So everyone has their weakness. Even God-like paramedics, like myself (ha!), have something that they just aren't that great at. We are not perfect creatures, especially after a grueling 36 hour shift. I am not on my A game. At about hour 27 I lose all capacity to form real sentances, it mostly becomes a series of grunts and sighs. But thats neither here nor there. My real weakness, Is math. I just can't ever grasp a hold of it, which in my line of work can mean giving a patient Four mgs of Epi instead of point four mg of epi which can result in the patients heart actually exploding. Now, with that said, I do drug calc after drug calc, I carry a calulator in my pocket at all times, along with a whole notepad of doses. I have a chart for all my RSI drugs, I have a chart for all of the drips we carry on the truck, I even have a chart that has all of my pediatric drugs and doses. I have no problem looking things up in my feild guide, my standing orders or whatever esle I have handy. Even if it makes me look a little bit rookie-ish. Because I'd rather look like a rookie to a live patient than a dead one.

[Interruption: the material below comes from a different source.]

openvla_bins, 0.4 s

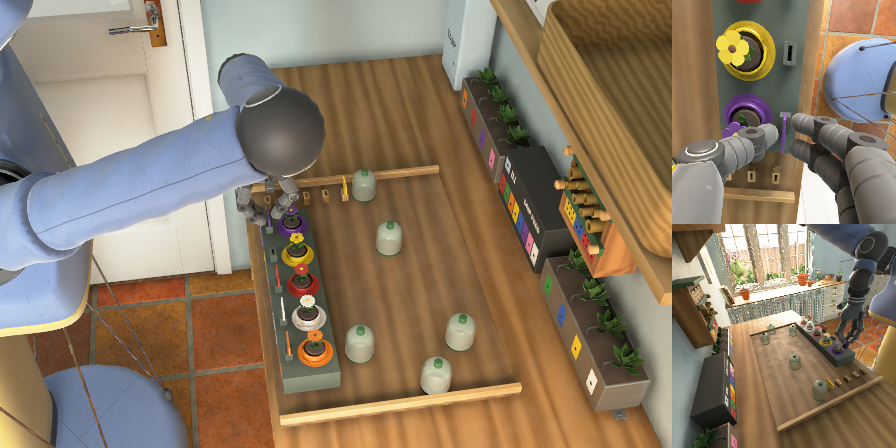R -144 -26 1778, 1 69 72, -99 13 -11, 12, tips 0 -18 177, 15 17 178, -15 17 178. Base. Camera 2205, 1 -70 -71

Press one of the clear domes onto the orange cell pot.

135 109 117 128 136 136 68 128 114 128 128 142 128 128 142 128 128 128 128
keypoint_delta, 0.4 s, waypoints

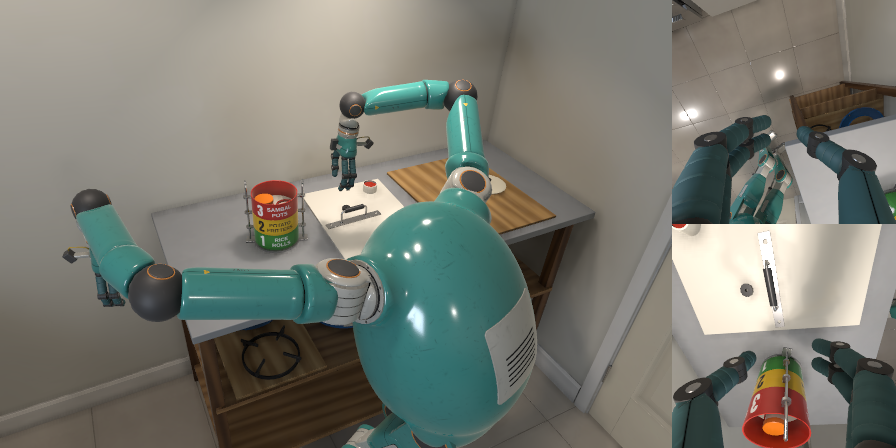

The reason I'm telling my secret is that this is why I totally scared to get my Acting Crew Cheif. It's really, really scares me that the powers that be want me...the math retard...to be in charge of a truck. It's not like I can turn to the compleatly green part-time basic and say...So how many drops make 5mcgs per min per kg? Not that I wouldn't trust my Basic, because they can save a paramedics ass. But it's something they don't need to know. It would be like asking the stock boy at the grocery store...so...what should I do about my 401K? The Basic's job is to turn to the overzealous medic who is getting all distracted by all those advanced things like IVs and various tubes and say..."Shouldn't we expose the patient all the way because the cop said the dude heard 4 shots, but I'm only seeing 2 bullet holes? It' might explain why the dudes crashing but the holes we see wouldn't cause that" Yes, we medics have been known to over look the basic stuff because we are so into all that really cool blinky, beeping advanced stuff. But thats another post, so back to me...and my drug problems. You wouldn't think a little thing like a few math problems would have me all worked up like this, but it does. I may be able to read a 12 lead quickly, yet efficently. I may be able to restrain a violent psych in les than 2 minutes. I know that help is only a radio key-up away. But when it's just you and your partner out there, and they have put you in charge of not only you partner, but also some other person's life. And I have to know that you give .5mg every 5 mins up to a dose of .04mg/kg of atropine to the dying bradycardic and also how much fluid goes into that syringe to make .5mgs of atropine. That just scares the hell outta me.
But practice makes perfect. So I will continue to do drug calc after drug calc...drip after drip. Just so when the narc keys are tossed to me on that first shift as an Acting I will be able to quit hyperventalating and be able to help the sick and stupid of my county.